Programming with LLMs and good feedback loops

Published on: 11/17/2024

I am never using online chat LLMs for programming again

This is my second time trying to make an extension with the help of LLMs. This time the project was less defined and larger (roughly 20 hours of work). The help I received from the LLM was most useful during the start - it could quickly make a working skeleton of the project. But the more specific my requirements got, the less useful the LLM was. One conclusion that I repeated from my previous experiment was that the LLM has to be integrated into the coding environment.

Programming offline and using LLMs online

Similarly to my previous post, it’s painfully obvious that coding online with LLMs is more painful compared to using it integrated into the environment.

For one, copy-pasting code back and forth to onlne interface LLMs seems to require a lot of tokens - and the only moment that a lot of text from LLMs is useful is at the very start. At the start, it generates a lot of correct-looking code from the requirements. This is a great time-saver since reading code is faster than writing and it lets you start focusing on the crucial parts of the app. But later on, every little change that should be made requires copy-pasting code - and copy-pasting makes for slower iteration loops than just staying in a single environment.
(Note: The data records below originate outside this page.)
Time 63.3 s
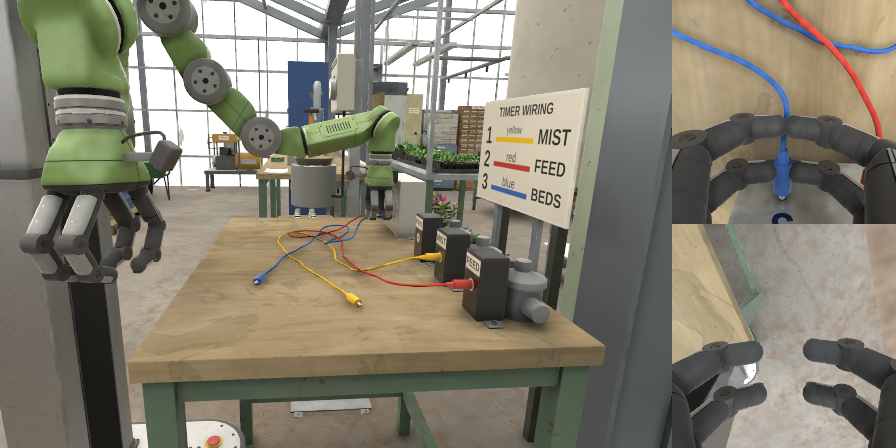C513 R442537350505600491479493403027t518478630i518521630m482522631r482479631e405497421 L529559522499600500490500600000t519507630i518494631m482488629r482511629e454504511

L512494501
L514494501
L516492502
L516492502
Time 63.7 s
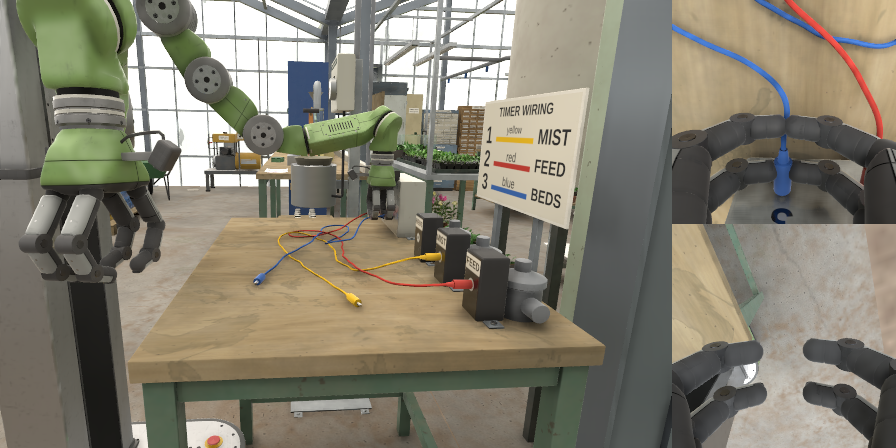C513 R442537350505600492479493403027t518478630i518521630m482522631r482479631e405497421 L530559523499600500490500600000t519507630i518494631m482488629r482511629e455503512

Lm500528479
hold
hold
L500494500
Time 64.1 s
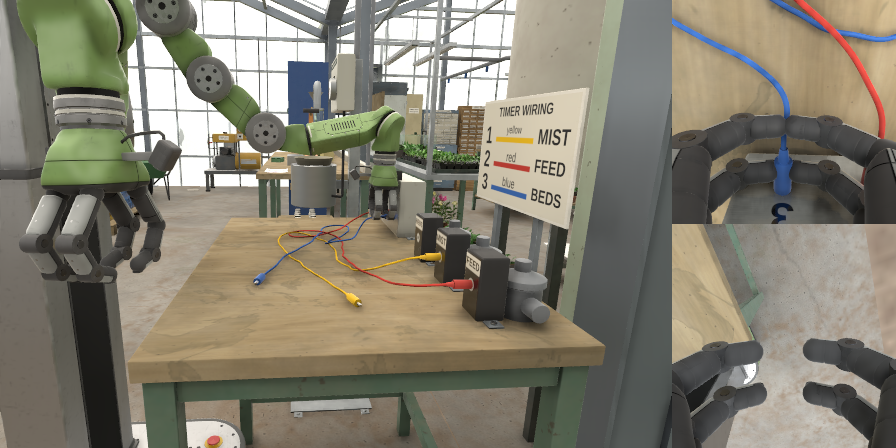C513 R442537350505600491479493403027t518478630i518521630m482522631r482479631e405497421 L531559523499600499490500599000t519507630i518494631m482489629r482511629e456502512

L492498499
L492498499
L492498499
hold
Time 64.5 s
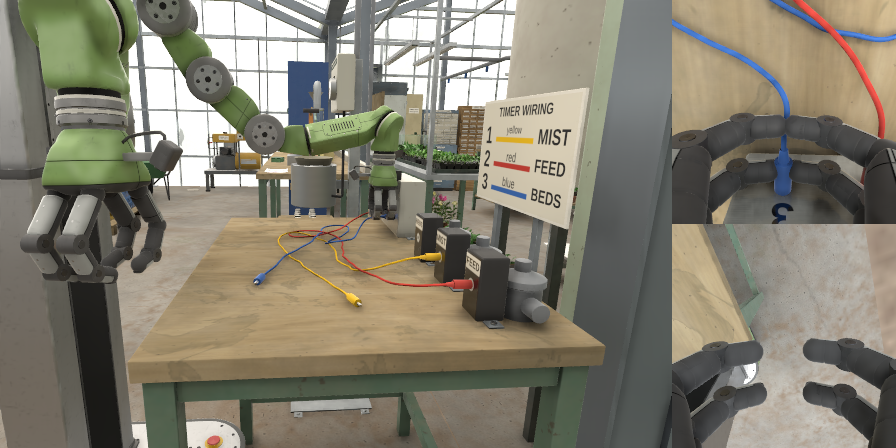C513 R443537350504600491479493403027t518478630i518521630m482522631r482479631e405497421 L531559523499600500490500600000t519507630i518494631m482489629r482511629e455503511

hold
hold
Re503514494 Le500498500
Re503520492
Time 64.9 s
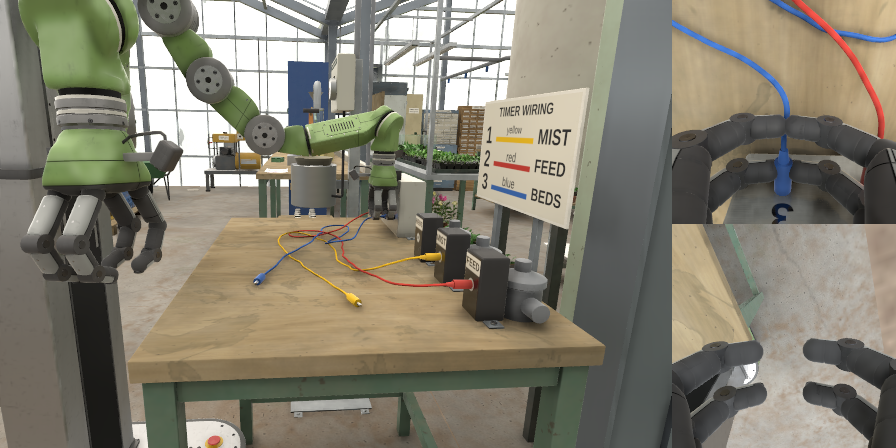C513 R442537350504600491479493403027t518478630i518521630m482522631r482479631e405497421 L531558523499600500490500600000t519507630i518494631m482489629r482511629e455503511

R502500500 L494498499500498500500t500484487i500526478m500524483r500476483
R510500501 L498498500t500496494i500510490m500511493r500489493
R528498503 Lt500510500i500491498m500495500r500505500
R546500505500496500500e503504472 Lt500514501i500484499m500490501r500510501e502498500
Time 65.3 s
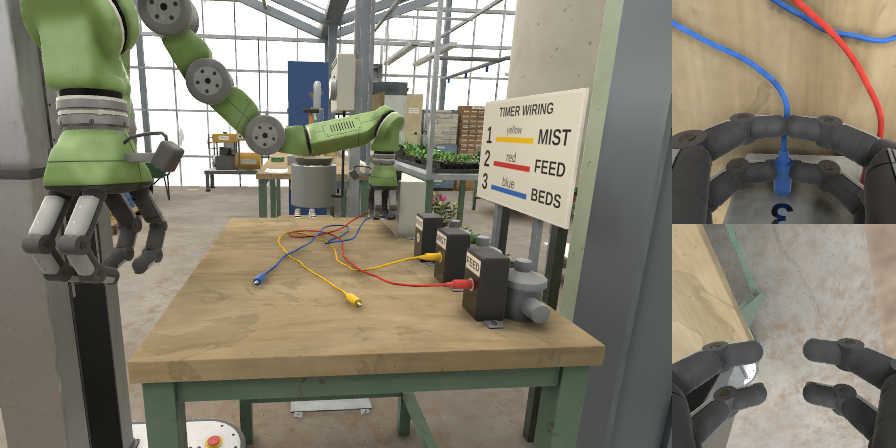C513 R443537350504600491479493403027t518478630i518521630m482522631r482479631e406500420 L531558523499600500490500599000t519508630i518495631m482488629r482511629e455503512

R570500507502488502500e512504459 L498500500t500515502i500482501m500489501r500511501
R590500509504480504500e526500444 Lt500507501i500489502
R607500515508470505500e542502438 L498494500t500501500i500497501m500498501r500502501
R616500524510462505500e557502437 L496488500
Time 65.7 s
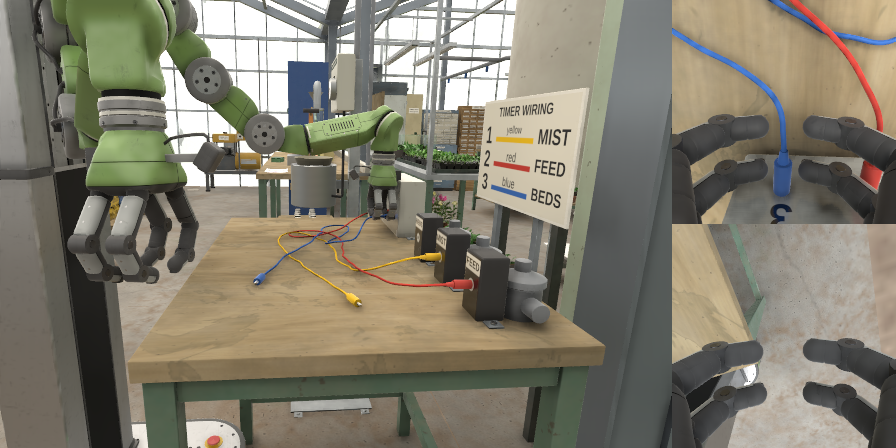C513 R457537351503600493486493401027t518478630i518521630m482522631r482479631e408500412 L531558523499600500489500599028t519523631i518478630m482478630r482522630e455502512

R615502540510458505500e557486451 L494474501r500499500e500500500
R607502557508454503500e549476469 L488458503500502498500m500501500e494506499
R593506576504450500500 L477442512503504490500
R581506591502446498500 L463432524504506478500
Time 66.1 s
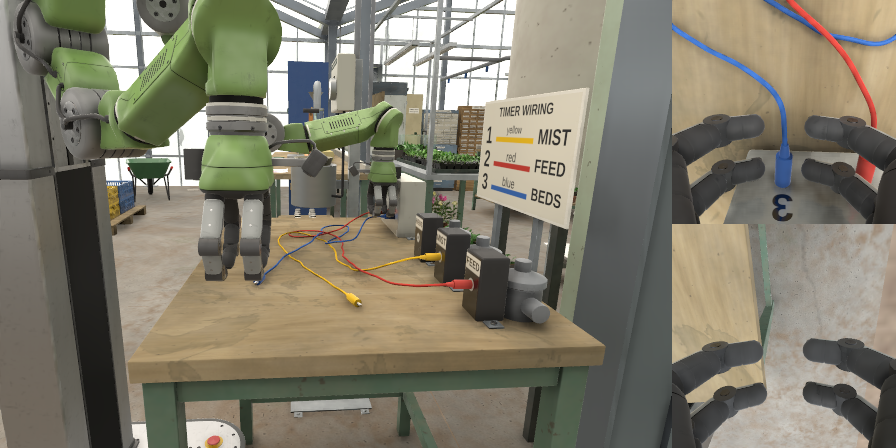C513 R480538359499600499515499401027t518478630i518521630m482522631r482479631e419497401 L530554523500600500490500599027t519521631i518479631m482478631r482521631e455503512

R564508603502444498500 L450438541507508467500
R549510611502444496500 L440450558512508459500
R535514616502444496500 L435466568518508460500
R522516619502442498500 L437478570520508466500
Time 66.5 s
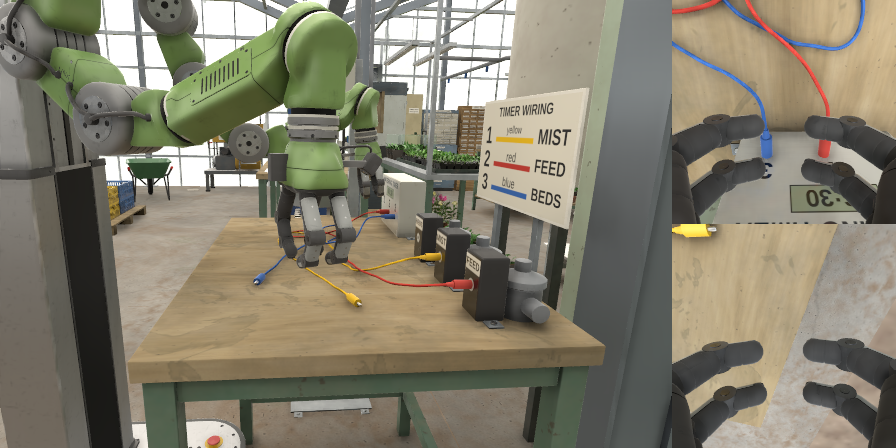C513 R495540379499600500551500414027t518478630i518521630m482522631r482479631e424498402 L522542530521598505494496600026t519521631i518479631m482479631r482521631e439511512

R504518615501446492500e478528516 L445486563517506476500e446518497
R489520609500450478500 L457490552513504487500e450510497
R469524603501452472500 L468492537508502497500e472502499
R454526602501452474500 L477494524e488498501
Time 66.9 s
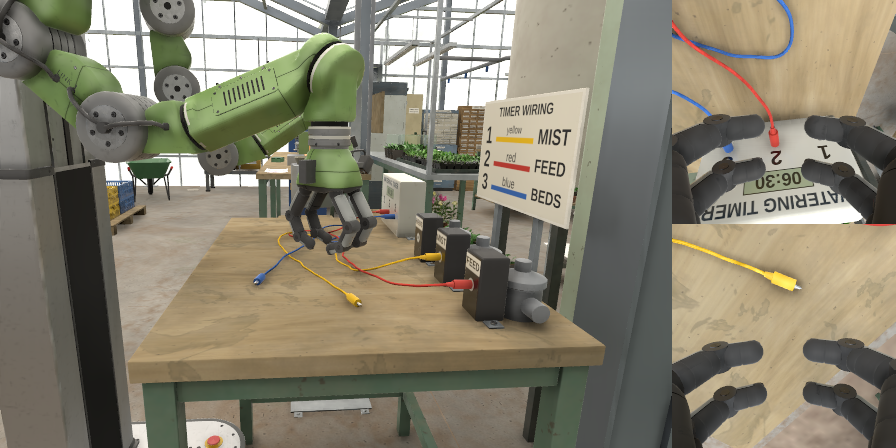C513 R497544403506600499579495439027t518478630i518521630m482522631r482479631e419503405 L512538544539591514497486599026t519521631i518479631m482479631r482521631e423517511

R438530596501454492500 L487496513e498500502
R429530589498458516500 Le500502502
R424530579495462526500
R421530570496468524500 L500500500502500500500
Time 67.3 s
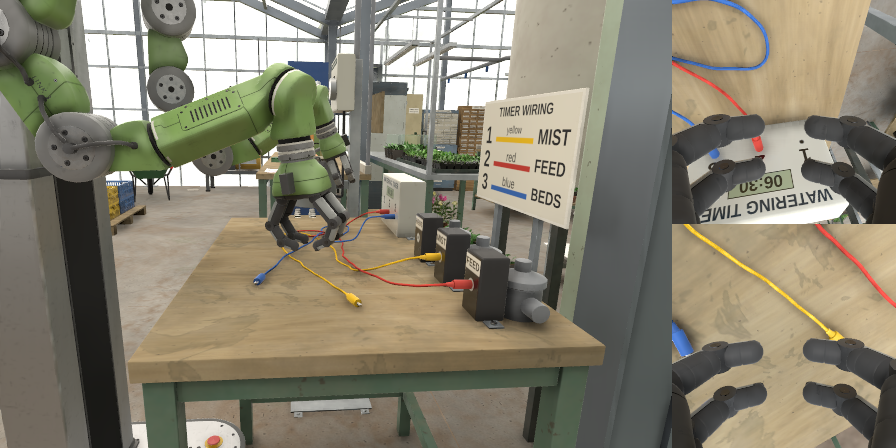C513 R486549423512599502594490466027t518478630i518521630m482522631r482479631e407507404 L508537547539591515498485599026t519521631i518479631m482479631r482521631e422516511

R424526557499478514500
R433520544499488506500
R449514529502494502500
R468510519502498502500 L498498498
The second way that using the tool online was painful is because as time goes by, I made changes that the LLM wasn’t aware of. That happened because I was using multiple LLMs windows in parallel and I also made code changes on my own. When a moment to debug something came, I had to repeatedly copy paste the code thing to enable the LLM to even try to fix it. Whenever there is a problem, I need to paste in my best guess of the whole stack of where the problem is. Sometimes, that is more complicated than writing a toy example where the code fails myself.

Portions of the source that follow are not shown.